EU Secondary Ticketing Association
- Formation: 2009
- Legal status: Association
- Purpose: Non-Governmental
- Headquarters: Amsterdam, Netherlands
- Region served: European Union
- Members: private companies
- Official language: EN and NL
- Chairman of the Board, General Secretary and Treasurer: Keje Molenaar, Marlies Hoedemaker
- Website: English Website Dutch Website

= EU Secondary Ticketing Association =

EU Secondary Ticketing Association, also known as EUSTA, is a non-governmental, self-regulatory body based in the Netherlands, formed to provide self-regulation within the ticket resale industry in the European Union. EUSTA's aim is to ensure fairness and openness in the sale of event tickets and its members are required to comply with a stringent code of practice.

==Code of practice==
The EUSTA code of practice covers all aspects of secondary ticket market practices - however it can be summarized in the preamble:

- This code of conduct is laid down by the European Union Secondary Ticketing Association (“EUSTA”). It establishes rules of conduct and requirements for all secondary market parties that are associated with EUSTA.
- It is the aim of EUSTA to safeguard quality for buyers who have purchased (admission) tickets for an event from suppliers of (admission) tickets on the secondary market. In order to be able to offer the buyer transparency and guarantees when buying admission tickets on the secondary market, EUSTA has drawn up a number of rules of conduct and requirements.
- Companies bearing the EUSTA trademark meet these rules of conduct and requirements drawn up by EUSTA. These rules of conduct and requirements also serve to protect the buyer.
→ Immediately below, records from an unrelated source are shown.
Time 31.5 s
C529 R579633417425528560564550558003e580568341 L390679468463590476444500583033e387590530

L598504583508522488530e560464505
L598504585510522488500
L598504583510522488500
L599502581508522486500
==Founders and Participants==
EUSTA was founded in 2009 by a group of Dutch Online ticket brokering companies engaged in Ticket resale in order to provide benchmarks to help legitimize and change negative public perception of the emerging free market around event ticketing online.

Well-known ex-Dutch Footballer and lawyer Keje Molenaar is the Chairman of EUSTA and the Secretary and treasurer is Marlies Hoedemaker.
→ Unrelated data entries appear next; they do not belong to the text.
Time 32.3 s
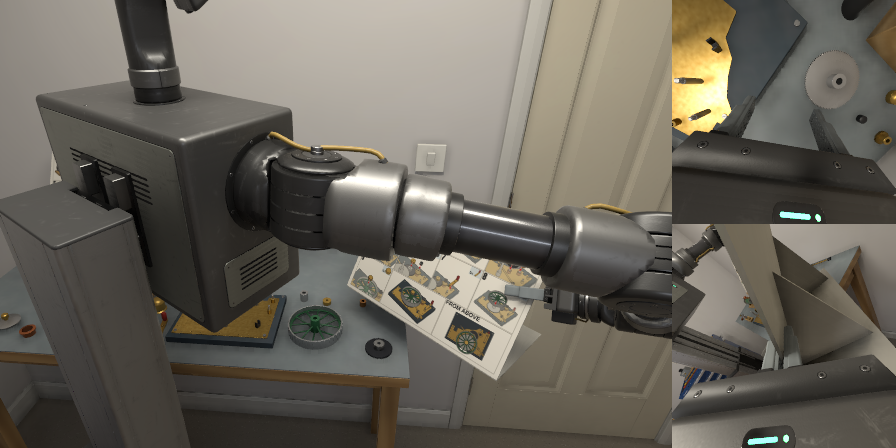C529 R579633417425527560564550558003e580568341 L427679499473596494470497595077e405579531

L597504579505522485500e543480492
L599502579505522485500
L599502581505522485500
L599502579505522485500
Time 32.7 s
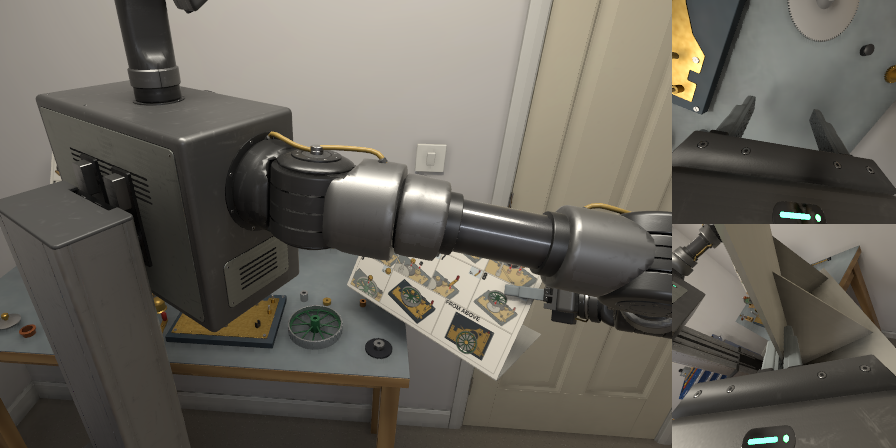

Current EUSTA members include:
- Worldticketshop
- PepeTickets
- Rang1Tickets
- Budgetticket BV, Budget Ticket and Online Ticketing Shop
- Tickets4u

==Politics==

EUSTA has been actively lobbying against a recently proposed Dutch bill to legislate the secondary ticket market in the Netherlands, an initiative of the Members of Parliament Arda Gerkens of the Socialist Party (SP) and Nicolien van Vroonhoven-Cook of the Christian Democratic Appeal (CDA). EUSTA has also protested vigorously against mass ticket cancellations by Mojo Concerts (Live Nation Entertainment) in the Dutch secondary Market.